Graphene isn’t the only 2D material. Here are a few others that could change material science

Graphene‘s incredible strength, conductivity and flexibility have made it the “it” material of the science world right now. But it is not the only two¬†dimensional material out there. Researchers have experimented combining graphene with other two dimensional materials to overcome one of its intrinsic problems: It can’t be turned “on” and “off” like semiconductors such as silicon. That means it has no control over the flow of electricity, ruling it out in its basic form for use in transistors. Many of the other two dimensional materials have promising applications on their own, which researchers are just now beginning to explore. Here are three super-thin materials that could soon compete with graphene (pictured above) for interest.

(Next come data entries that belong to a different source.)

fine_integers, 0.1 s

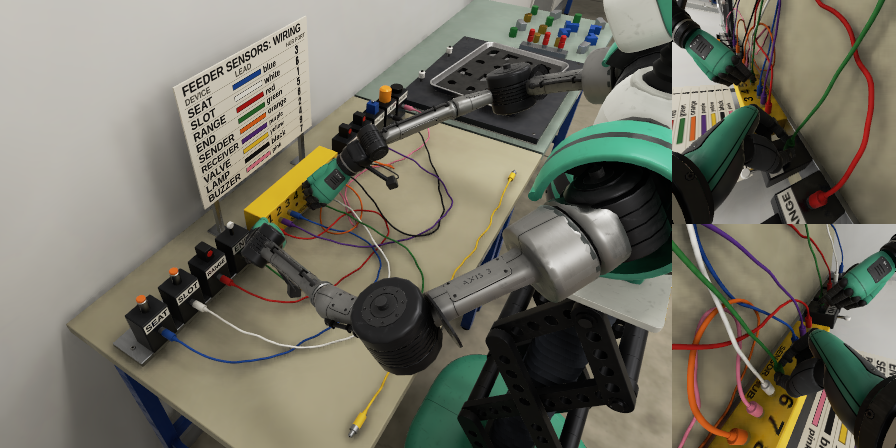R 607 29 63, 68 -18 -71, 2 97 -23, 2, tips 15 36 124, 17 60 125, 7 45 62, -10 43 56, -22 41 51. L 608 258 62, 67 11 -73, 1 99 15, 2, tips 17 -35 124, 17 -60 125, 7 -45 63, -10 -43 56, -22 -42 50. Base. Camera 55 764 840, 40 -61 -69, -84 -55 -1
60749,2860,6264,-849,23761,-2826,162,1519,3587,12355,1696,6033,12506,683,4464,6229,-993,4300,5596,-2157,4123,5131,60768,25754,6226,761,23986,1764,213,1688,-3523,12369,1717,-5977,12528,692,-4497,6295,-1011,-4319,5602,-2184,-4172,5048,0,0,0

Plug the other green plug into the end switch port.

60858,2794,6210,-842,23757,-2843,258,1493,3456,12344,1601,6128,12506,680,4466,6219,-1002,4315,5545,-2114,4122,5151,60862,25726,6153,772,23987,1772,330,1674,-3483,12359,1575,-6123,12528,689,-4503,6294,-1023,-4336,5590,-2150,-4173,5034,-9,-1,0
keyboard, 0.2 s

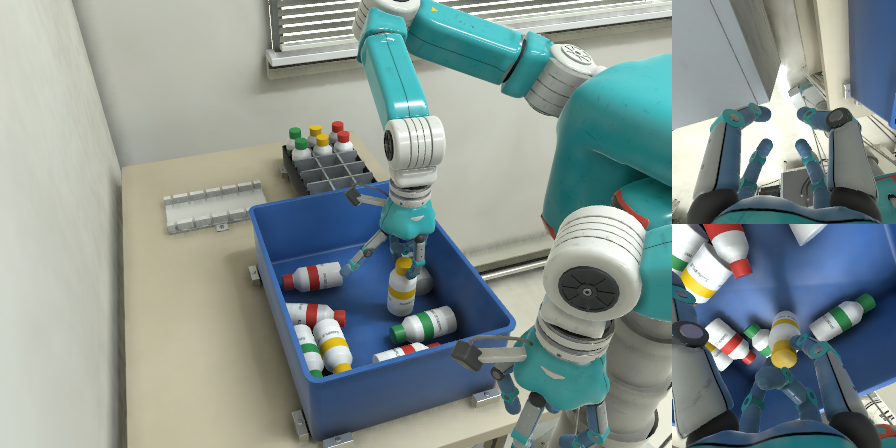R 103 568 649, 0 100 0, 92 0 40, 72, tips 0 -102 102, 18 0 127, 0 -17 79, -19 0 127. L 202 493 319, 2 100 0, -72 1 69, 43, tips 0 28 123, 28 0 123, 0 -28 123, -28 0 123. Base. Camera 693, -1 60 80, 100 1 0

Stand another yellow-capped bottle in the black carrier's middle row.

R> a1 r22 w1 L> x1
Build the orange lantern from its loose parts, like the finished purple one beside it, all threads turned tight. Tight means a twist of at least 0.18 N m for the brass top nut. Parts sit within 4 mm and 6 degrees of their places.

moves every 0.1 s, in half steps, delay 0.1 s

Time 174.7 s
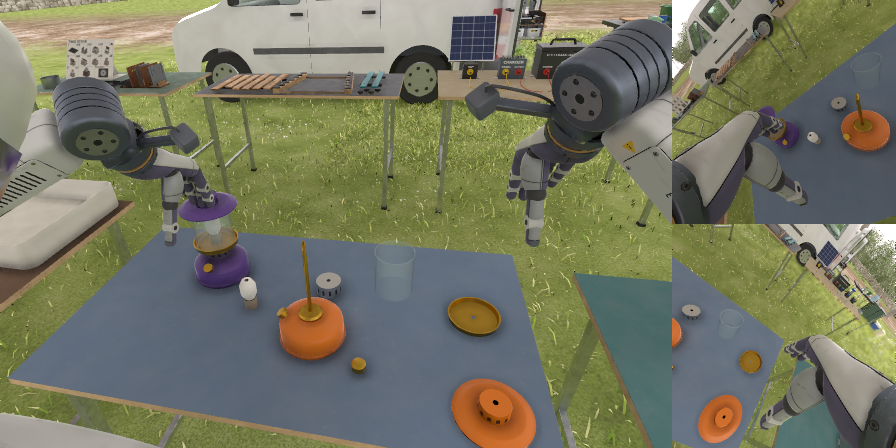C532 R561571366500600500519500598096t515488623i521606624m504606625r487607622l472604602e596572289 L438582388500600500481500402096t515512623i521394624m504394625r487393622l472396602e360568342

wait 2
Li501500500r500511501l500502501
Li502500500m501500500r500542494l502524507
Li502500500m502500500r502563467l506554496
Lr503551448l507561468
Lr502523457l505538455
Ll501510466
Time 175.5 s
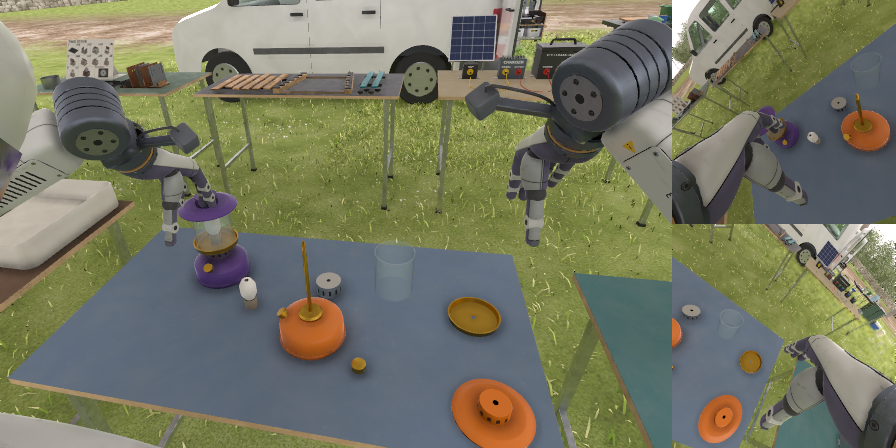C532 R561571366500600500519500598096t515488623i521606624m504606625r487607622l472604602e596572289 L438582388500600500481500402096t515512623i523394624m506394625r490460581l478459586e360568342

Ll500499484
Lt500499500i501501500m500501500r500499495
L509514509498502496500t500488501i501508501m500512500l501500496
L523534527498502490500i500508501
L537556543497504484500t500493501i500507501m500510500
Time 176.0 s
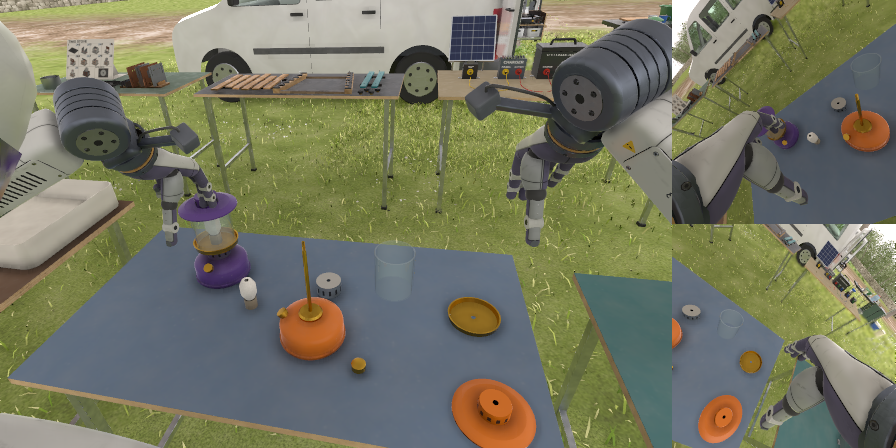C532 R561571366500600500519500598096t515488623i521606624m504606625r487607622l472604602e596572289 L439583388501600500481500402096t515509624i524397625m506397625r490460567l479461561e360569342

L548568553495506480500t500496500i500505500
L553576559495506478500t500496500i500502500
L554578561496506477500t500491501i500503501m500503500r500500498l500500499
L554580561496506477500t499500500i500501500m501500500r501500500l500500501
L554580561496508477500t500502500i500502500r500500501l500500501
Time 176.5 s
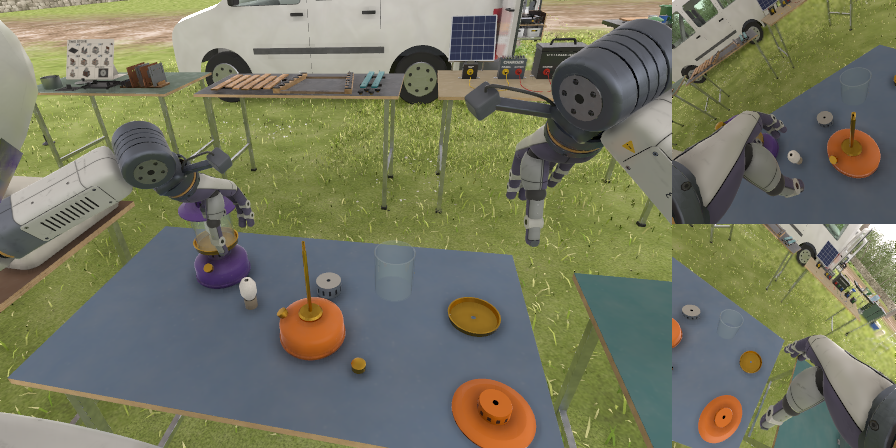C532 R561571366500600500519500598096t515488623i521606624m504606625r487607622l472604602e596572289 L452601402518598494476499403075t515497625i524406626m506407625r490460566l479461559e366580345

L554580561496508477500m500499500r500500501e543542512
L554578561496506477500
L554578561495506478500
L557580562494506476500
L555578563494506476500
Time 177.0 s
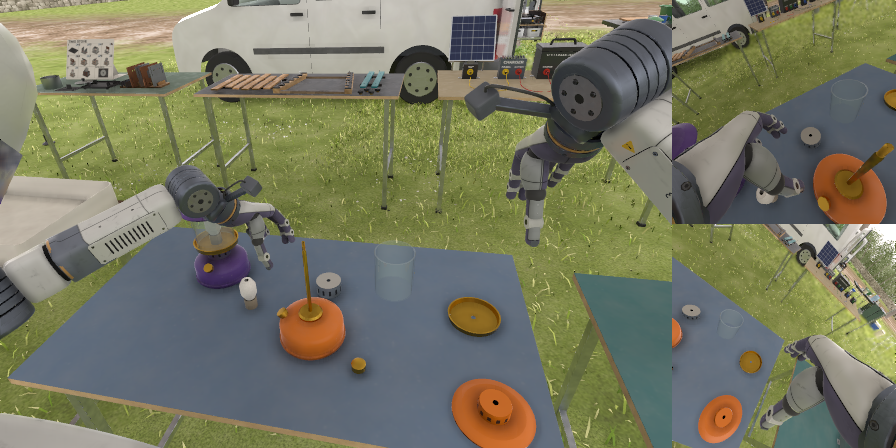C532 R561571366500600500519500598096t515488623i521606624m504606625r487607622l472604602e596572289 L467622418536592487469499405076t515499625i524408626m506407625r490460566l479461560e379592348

  • Molybdenum disulfide: When stacked, MDS looks and feels like graphite —¬†one of the 3D forms of graphene. But it is very different from graphene at the two-dimensional level. While graphene is a flat layer of carbon atoms, MDS is composed of molybdenum atoms sandwiched between two sulfur atoms. And unlike graphene, in its natural form it can serve as a semiconductor in transistors, making it appealing for use in electronics and solar cells. Scientists have been experimenting with combining the two materials to allow graphene to have transistor-friendly properties, but are now looking at using MDS on its own. It has properties similar to silicon, but requires the use of much less material and consume less energy.

Molybdenum disulfide

  • Silicene: When silicon is reduced to an atom thick layer, it takes on a slightly squished looking honeycomb structure similar to graphene. Like molybdenum disulfide, it can be used as a transistor in its natural form. It also shares one of graphene’s especially interesting properties: electrons move through it as if they were massless at a very fast pace. This means it conducts electricity faster than any commercially available semiconductor. Because silicon is so ubiquitous in current electronics, silicene could be much easier to adopt than other two dimensional materials. It was only synthesized for the first time last year though, so the research will take some time to mature. It also could turn out to be more difficult to make than graphene.


  • Germanane: The element germanium is already used as a semiconductor, and actually formed the very first transistors in the 1940s. When reduced to a single layer of atoms, it forms a material known as germanane. Germanane conducts electrons five times faster than germanium and 10 times faster than silicon, which makes it ideal for creating faster computer chips. It is more stable than silicon and a better absorber and emitter of light. Manufacturers may also be able to produce it on existing equipment in large quantities, which would give it an advantage over emerging graphene manufacturing techniques.


Considering how recently these three materials have captured the attention of scientists, there could be many more two dimensional materials on the way. The next decade will tell whether any wins the title of “the next silicon.”